Senden daha çok duvara çarpmışımdır büyük ihtimalle. Onun için nerelerde duvar var, nasıl çarparsam nasıl az zarar görürümü biraz daha idrak ediyorsun ve ona göre adımlarını biraz daha atıyorsun yani. Belki 50 yaşıma geldiğimde röportajı yaparsak o zaman bambaşka bir şey söyleyeceğim. Şu anda bu.
KISA SORULAR
-Hayatınızdan neyi çıkarırsak geriye hiçbir şeyin kalmayacağını düşünürsünüz?
Canlı sevgisi. İnsanıyla, hayvanıyla, bitkisiyle canlı sevgisini çıkarırsan şu an yaşadığım çoğu şey anlamsız, boşa düşer.
-Çevrenizden kendiniz hakkında en sık duyduğunuz şikâyet nedir?
Eskiden şey derlerdi, ikizler burcuyum ben. "Çok değişkensin" falan derlerdi ama onu da dengeledik. Şimdi ne diyorlardır acaba?

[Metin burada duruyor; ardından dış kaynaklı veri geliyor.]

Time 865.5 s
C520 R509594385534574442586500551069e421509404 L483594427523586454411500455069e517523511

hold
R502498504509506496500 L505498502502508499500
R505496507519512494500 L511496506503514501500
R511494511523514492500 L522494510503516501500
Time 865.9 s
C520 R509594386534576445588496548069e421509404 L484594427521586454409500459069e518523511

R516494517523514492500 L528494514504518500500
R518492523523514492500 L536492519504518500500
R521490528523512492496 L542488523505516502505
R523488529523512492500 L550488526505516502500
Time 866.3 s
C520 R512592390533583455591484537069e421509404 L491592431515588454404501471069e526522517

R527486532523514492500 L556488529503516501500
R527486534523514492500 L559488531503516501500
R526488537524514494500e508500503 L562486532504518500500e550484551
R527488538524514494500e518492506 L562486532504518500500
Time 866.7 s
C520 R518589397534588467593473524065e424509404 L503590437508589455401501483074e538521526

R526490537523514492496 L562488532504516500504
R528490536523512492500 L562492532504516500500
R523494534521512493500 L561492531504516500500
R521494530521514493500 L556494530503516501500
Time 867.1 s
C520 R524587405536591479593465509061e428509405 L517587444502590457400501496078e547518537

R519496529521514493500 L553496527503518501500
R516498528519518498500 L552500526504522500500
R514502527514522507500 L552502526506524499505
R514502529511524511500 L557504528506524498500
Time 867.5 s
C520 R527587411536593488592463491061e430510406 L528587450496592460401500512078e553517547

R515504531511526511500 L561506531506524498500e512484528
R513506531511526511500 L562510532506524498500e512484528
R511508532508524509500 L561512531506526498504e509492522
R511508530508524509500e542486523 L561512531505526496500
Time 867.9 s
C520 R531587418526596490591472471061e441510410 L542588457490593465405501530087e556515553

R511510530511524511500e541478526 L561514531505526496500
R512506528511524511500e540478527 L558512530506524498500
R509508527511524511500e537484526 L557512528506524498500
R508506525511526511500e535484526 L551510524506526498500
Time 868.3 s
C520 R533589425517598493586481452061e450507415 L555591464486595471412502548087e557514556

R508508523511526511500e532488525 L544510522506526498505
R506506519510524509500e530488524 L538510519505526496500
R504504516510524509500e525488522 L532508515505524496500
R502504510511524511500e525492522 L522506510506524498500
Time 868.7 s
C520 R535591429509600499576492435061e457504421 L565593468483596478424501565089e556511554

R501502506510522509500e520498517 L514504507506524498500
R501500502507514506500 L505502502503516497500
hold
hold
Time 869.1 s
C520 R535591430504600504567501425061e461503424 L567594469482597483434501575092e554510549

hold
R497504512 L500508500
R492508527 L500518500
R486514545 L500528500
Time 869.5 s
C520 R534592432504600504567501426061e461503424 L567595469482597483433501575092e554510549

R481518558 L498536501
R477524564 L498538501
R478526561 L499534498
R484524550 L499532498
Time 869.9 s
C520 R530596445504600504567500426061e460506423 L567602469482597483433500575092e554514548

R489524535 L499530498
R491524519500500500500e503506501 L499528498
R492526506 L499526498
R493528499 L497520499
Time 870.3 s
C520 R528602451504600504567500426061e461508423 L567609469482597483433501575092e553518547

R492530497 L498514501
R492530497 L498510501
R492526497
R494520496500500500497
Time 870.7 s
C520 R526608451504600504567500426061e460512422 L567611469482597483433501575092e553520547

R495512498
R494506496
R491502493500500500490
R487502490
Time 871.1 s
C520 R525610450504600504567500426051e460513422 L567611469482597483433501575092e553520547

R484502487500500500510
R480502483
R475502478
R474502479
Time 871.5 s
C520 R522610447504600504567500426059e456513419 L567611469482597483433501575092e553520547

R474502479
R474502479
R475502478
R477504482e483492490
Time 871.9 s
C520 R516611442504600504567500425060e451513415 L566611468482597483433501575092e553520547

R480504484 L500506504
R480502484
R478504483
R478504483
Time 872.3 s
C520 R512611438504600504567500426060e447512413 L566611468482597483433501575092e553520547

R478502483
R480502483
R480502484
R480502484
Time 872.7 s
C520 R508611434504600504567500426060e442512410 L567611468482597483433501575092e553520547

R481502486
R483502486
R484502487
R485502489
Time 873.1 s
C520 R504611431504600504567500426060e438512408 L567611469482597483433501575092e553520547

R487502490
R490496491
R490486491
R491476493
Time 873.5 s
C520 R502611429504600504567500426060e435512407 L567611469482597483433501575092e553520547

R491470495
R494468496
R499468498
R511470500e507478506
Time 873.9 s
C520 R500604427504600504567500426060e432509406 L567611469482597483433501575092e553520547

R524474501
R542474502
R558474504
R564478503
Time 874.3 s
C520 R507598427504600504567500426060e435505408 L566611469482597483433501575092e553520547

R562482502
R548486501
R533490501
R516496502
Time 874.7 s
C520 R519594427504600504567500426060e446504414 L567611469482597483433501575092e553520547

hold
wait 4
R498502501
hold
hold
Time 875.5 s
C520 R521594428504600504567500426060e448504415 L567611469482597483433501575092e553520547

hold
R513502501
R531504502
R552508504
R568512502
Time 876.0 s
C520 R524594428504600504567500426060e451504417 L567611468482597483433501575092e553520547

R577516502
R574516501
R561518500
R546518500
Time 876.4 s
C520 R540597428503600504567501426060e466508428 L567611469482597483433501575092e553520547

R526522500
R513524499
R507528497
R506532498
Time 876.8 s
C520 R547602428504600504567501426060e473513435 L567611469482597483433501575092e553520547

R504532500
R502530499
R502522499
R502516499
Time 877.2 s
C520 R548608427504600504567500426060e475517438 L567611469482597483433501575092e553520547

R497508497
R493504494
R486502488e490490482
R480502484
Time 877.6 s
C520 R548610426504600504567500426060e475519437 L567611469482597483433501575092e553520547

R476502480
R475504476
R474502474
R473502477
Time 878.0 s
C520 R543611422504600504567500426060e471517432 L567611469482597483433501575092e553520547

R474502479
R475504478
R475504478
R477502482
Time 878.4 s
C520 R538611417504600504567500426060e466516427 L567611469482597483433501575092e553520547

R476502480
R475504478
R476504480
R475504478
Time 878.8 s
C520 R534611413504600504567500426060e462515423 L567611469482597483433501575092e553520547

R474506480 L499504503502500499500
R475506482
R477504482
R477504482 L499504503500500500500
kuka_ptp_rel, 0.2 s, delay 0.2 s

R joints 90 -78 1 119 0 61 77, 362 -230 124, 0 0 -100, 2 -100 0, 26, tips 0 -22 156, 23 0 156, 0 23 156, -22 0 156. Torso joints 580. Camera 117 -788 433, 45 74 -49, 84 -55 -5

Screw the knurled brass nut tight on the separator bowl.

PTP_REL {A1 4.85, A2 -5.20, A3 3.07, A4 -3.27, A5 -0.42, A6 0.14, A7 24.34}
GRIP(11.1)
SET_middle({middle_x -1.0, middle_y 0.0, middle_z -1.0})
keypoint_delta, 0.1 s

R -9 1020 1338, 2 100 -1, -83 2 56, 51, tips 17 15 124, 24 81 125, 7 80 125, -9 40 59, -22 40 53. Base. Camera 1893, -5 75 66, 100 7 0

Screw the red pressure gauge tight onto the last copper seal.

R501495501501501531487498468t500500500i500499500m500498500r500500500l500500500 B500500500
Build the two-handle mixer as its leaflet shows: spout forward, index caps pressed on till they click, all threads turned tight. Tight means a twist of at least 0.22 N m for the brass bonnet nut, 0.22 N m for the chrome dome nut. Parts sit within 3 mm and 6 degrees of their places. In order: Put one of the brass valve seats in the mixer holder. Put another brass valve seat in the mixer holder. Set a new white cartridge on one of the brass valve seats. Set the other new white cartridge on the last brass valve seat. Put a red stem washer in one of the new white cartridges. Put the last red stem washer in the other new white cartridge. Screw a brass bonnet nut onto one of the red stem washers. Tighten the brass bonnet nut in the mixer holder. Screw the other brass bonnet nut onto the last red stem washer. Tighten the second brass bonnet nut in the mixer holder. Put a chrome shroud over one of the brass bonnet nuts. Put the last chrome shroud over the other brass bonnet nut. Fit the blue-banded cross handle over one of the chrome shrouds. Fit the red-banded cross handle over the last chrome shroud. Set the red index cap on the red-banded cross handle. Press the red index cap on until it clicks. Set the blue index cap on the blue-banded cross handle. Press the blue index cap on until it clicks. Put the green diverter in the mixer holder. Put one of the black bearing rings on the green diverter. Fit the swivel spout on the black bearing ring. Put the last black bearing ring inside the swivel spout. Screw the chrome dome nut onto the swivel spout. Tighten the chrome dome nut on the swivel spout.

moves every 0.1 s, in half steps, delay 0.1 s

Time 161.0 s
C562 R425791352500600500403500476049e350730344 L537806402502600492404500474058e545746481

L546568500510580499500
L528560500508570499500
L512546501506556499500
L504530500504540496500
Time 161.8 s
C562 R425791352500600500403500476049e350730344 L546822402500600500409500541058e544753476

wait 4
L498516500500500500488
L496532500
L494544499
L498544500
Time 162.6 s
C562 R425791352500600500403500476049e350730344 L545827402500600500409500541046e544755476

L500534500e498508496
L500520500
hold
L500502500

Her şeyimizden yakınıyorlardır, eksiğim yok anlamında söylemiyorum da acaba hangisini söylesem bilmiyorum. Aklıma spesifik bir şey gelmiyor şu an.
-Takıntı derecesinde bir huyunuz, bir özelliğiniz var mı?
Tiyatroda oyuna çıkmadan önce ya da kayda girmeden önce yanağımın bir tarafını kaşıdıysam diğerini de kaşırım, bunu da dengeler diye düşünürüm. Hani bir denge durumum vardır, minik minik şeylerim vardır. Kimseyi rahatsız etmeyecek şekilde dengelerim vardır yani.
-Günlük yaşantınızda totemleriniz var mıdır?
Vardır. Totemim de bana kalsın (gülüyor). Vardır ya, iyi hissettiren şeyler vardır yaptığım.
MASKELİ İNSAN SEVMİYORUM
-"Asla tahammül edemem" dediğiniz o şey?
Çok vardır ya. Riyakarlıklara falan, sahteliklere, olduğunun farklı noktasında konuşmalara falan. Çok işte diyorum ya. Ben maskeli insan sevmiyorum. Onunla alakalı biraz.
-Ağzınıza asla sürmediğiniz, "kokusuna bile tahammül edemem" dediğiniz bir yiyecek var mı?
Balık yumurtası. Onun dışında her şeyi yerim.
-Kıskanç biri misiniz?
E tabii canım herkes kıskanır. 10 üzerinden bana göre 8 kıskancımdır ama çok kıskanç bir adama göre de 1'imdir. Karşımdakinin hayatını alanını etkilemeyecek şekilde kıskancımdır ama bu karşındakine ızdıraba dönüşüyorsa o kötüdür, oralarda değilim yani.
-Cimri biri misiniz?
Yok, hiç değilim. Keşke olsam.
-En çok neye para harcarsınız?
Her şeye harcarım. Spesifik bir şey yok.